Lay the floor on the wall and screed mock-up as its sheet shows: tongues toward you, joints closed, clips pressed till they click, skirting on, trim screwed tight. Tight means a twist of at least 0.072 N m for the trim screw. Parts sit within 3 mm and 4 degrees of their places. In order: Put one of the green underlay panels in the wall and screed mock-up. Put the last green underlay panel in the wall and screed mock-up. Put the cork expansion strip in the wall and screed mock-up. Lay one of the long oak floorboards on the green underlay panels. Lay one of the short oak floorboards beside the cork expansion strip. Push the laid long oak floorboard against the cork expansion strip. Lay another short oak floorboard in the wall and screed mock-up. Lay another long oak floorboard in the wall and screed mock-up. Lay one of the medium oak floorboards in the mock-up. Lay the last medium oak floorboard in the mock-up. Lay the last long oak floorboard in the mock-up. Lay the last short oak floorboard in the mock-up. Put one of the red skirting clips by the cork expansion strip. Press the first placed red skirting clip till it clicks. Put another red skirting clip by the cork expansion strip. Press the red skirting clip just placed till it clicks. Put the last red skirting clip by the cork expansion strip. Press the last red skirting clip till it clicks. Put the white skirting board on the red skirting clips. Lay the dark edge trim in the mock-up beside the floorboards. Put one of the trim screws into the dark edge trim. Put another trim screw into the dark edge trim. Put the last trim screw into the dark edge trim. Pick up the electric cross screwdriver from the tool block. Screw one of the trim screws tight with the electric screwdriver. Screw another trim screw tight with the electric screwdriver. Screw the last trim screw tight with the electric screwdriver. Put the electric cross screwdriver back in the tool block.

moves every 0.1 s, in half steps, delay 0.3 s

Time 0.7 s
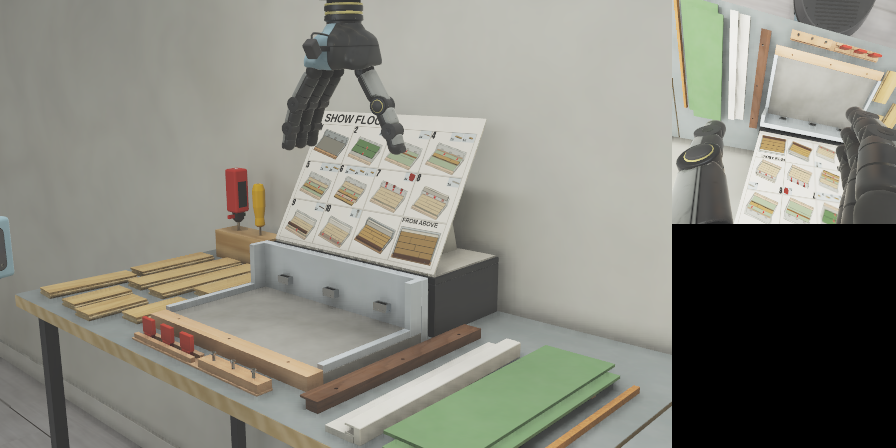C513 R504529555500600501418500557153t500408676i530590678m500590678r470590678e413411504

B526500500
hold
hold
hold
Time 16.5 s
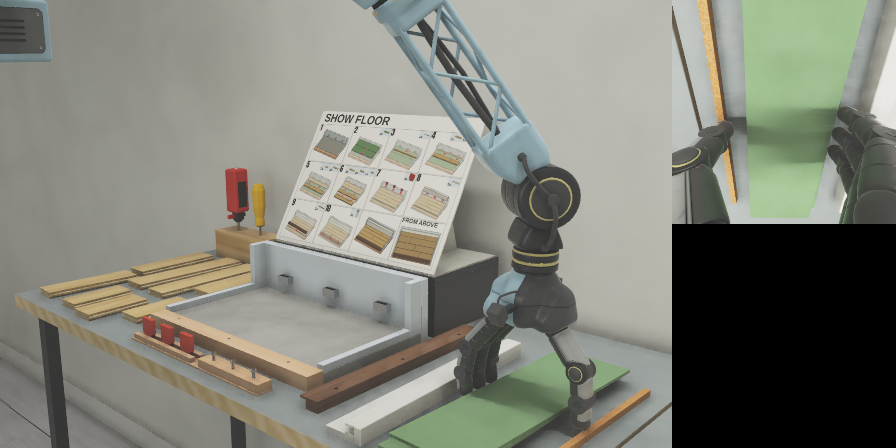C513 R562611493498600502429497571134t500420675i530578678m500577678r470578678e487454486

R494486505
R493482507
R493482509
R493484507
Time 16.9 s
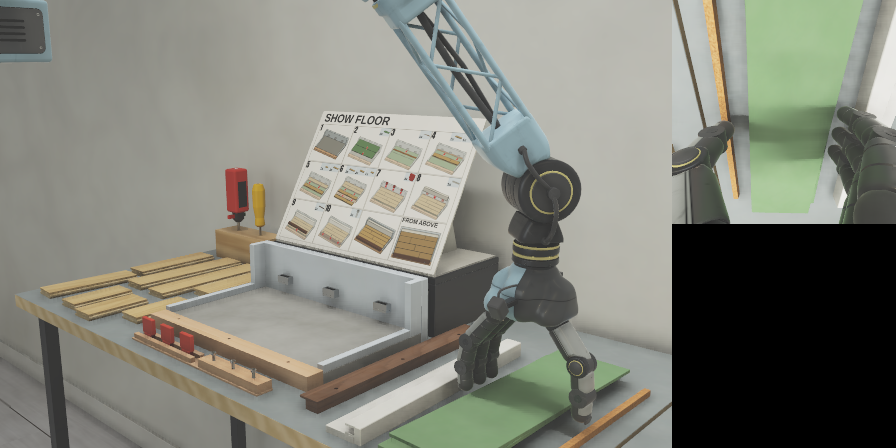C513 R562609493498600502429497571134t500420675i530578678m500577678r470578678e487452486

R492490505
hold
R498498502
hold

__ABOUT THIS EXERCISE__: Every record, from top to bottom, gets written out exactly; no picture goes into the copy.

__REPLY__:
Lay the floor on the wall and screed mock-up as its sheet shows: tongues toward you, joints closed, clips pressed till they click, skirting on, trim screwed tight. Tight means a twist of at least 0.072 N m for the trim screw. Parts sit within 3 mm and 4 degrees of their places. In order: Put one of the green underlay panels in the wall and screed mock-up. Put the last green underlay panel in the wall and screed mock-up. Put the cork expansion strip in the wall and screed mock-up. Lay one of the long oak floorboards on the green underlay panels. Lay one of the short oak floorboards beside the cork expansion strip. Push the laid long oak floorboard against the cork expansion strip. Lay another short oak floorboard in the wall and screed mock-up. Lay another long oak floorboard in the wall and screed mock-up. Lay one of the medium oak floorboards in the mock-up. Lay the last medium oak floorboard in the mock-up. Lay the last long oak floorboard in the mock-up. Lay the last short oak floorboard in the mock-up. Put one of the red skirting clips by the cork expansion strip. Press the first placed red skirting clip till it clicks. Put another red skirting clip by the cork expansion strip. Press the red skirting clip just placed till it clicks. Put the last red skirting clip by the cork expansion strip. Press the last red skirting clip till it clicks. Put the white skirting board on the red skirting clips. Lay the dark edge trim in the mock-up beside the floorboards. Put one of the trim screws into the dark edge trim. Put another trim screw into the dark edge trim. Put the last trim screw into the dark edge trim. Pick up the electric cross screwdriver from the tool block. Screw one of the trim screws tight with the electric screwdriver. Screw another trim screw tight with the electric screwdriver. Screw the last trim screw tight with the electric screwdriver. Put the electric cross screwdriver back in the tool block.

moves every 0.1 s, in half steps, delay 0.3 s

Time 0.7 s
C513 R504529555500600501418500557153t500408676i530590678m500590678r470590678e413411504

B526500500
hold
hold
hold
Time 16.5 s
C513 R562611493498600502429497571134t500420675i530578678m500577678r470578678e487454486

R494486505
R493482507
R493482509
R493484507
Time 16.9 s
C513 R562609493498600502429497571134t500420675i530578678m500577678r470578678e487452486

R492490505
hold
R498498502
hold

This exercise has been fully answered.